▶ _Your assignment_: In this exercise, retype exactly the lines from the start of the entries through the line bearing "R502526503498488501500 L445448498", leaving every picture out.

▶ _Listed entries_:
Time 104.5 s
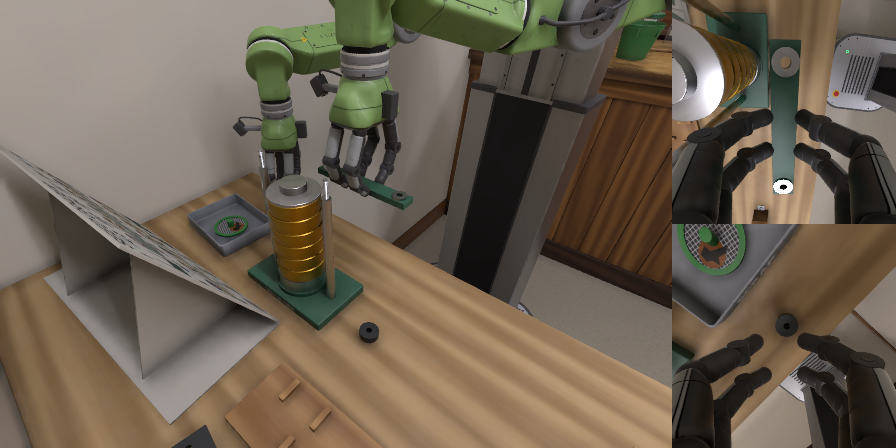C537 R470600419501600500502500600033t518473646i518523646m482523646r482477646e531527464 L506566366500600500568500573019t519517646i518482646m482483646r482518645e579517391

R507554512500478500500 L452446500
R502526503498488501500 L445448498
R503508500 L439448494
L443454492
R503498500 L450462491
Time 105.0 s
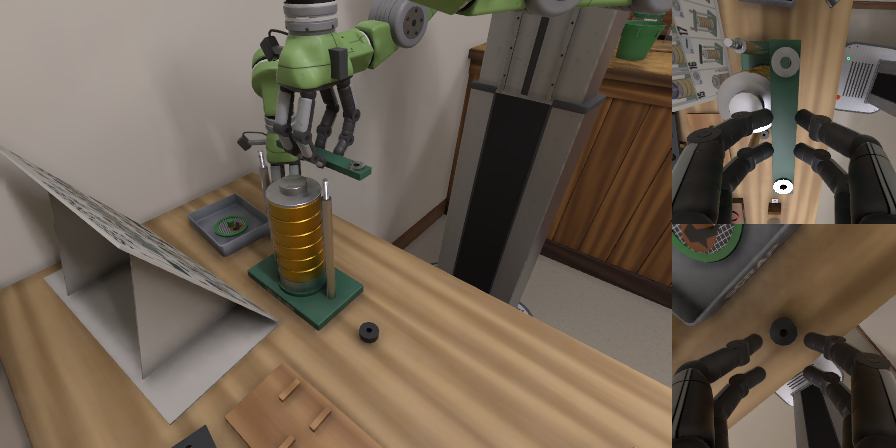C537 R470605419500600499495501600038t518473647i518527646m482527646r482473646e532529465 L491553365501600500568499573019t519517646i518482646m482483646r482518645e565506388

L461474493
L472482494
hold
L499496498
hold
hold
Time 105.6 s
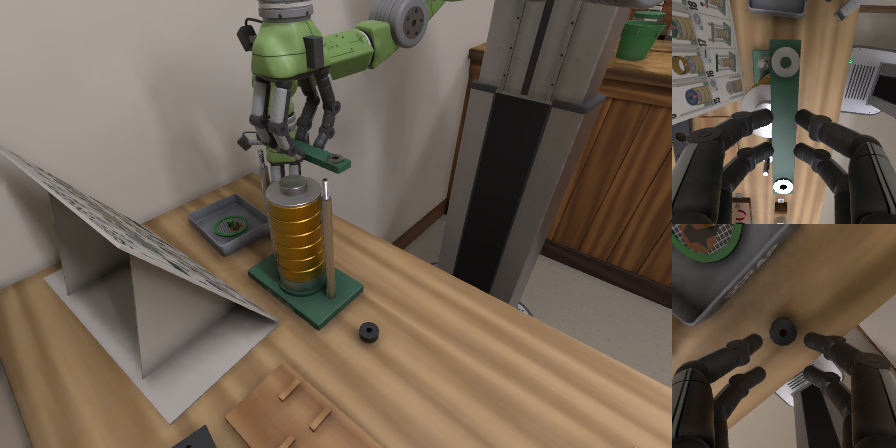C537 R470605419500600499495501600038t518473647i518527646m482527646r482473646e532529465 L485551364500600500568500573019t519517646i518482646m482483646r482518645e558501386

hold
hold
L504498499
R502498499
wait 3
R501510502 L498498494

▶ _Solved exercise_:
Time 104.5 s
C537 R470600419501600500502500600033t518473646i518523646m482523646r482477646e531527464 L506566366500600500568500573019t519517646i518482646m482483646r482518645e579517391

R507554512500478500500 L452446500
R502526503498488501500 L445448498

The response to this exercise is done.